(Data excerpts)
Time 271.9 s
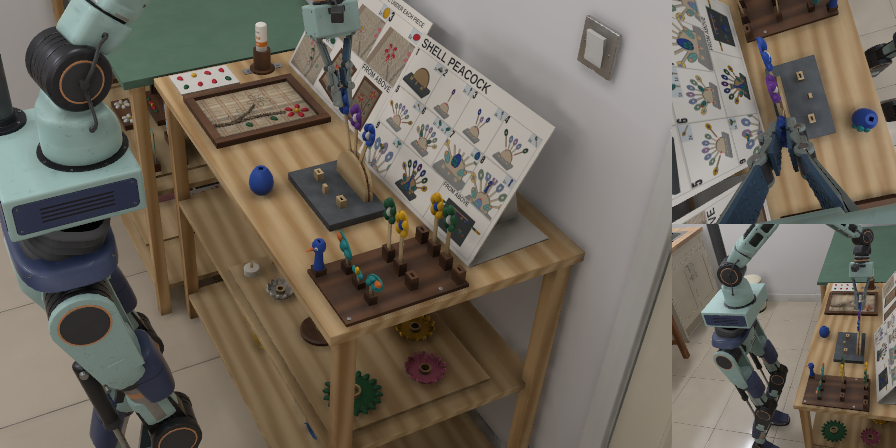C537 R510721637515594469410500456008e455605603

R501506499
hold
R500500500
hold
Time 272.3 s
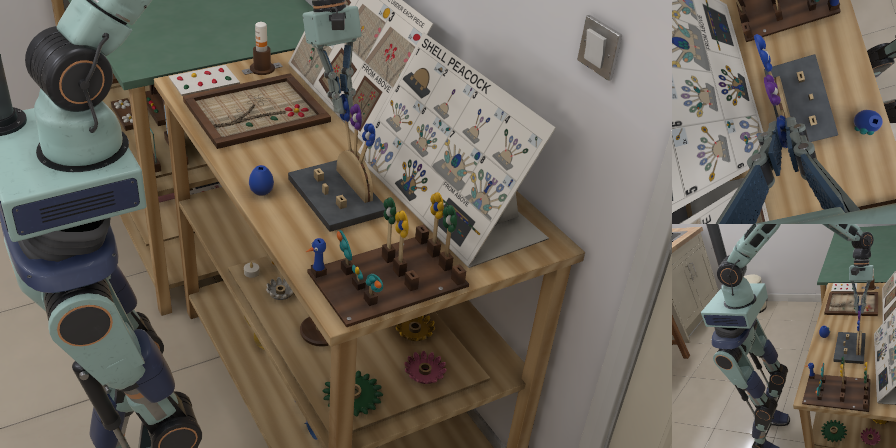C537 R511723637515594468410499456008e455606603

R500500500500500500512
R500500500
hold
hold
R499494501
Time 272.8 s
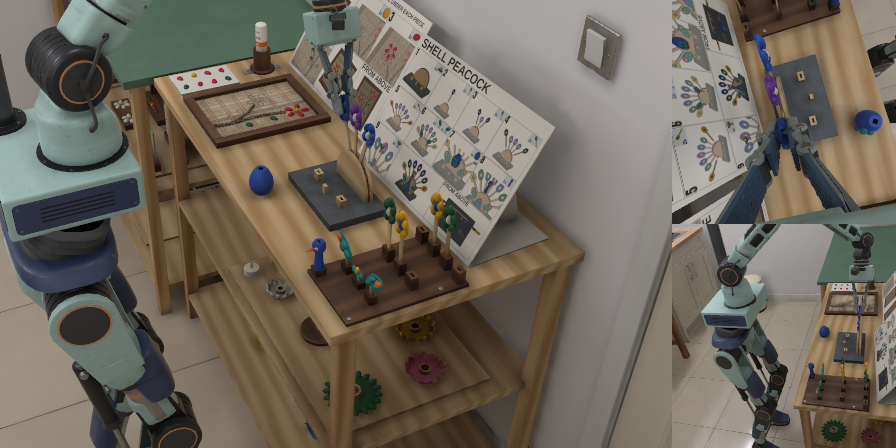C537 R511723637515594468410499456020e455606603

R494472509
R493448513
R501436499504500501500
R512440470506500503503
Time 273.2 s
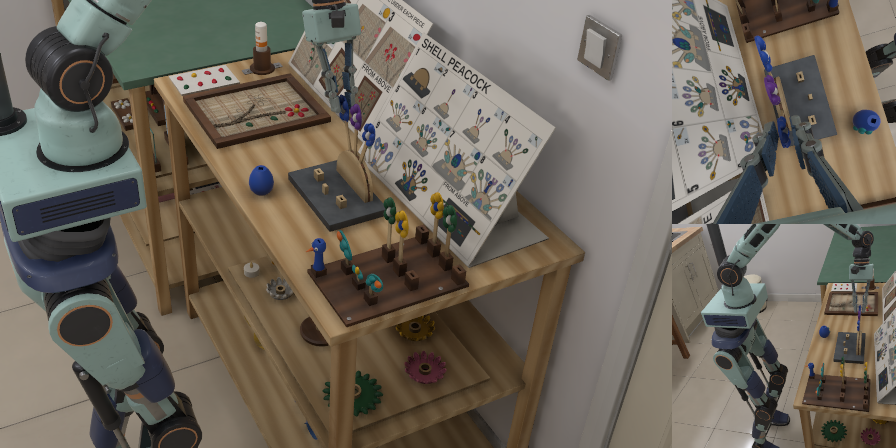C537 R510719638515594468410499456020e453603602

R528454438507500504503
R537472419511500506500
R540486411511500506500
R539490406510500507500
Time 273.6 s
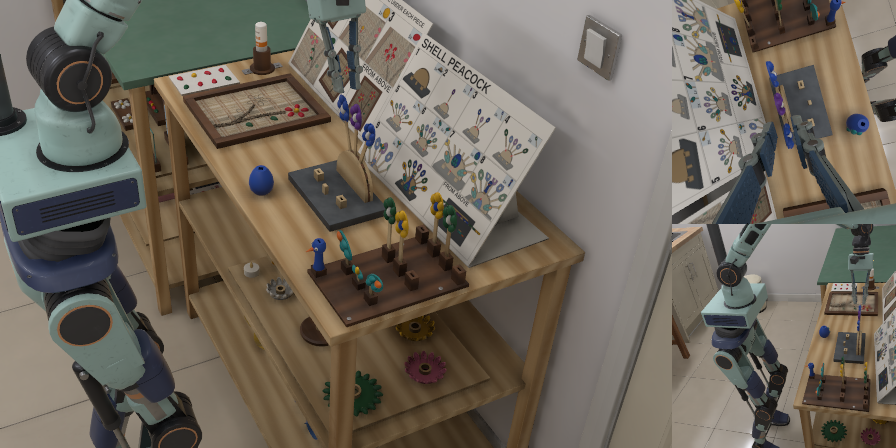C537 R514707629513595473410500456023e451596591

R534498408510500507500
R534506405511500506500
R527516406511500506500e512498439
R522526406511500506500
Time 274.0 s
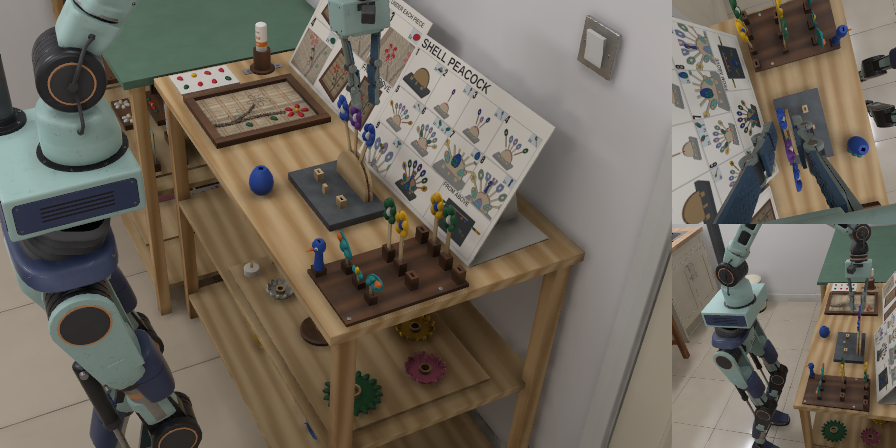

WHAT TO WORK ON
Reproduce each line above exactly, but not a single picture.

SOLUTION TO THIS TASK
Time 271.9 s
C537 R510721637515594469410500456008e455605603

R501506499
hold
R500500500
hold
Time 272.3 s
C537 R511723637515594468410499456008e455606603

R500500500500500500512
R500500500
hold
hold
R499494501
Time 272.8 s
C537 R511723637515594468410499456020e455606603

R494472509
R493448513
R501436499504500501500
R512440470506500503503
Time 273.2 s
C537 R510719638515594468410499456020e453603602

R528454438507500504503
R537472419511500506500
R540486411511500506500
R539490406510500507500
Time 273.6 s
C537 R514707629513595473410500456023e451596591

R534498408510500507500
R534506405511500506500
R527516406511500506500e512498439
R522526406511500506500
Time 274.0 s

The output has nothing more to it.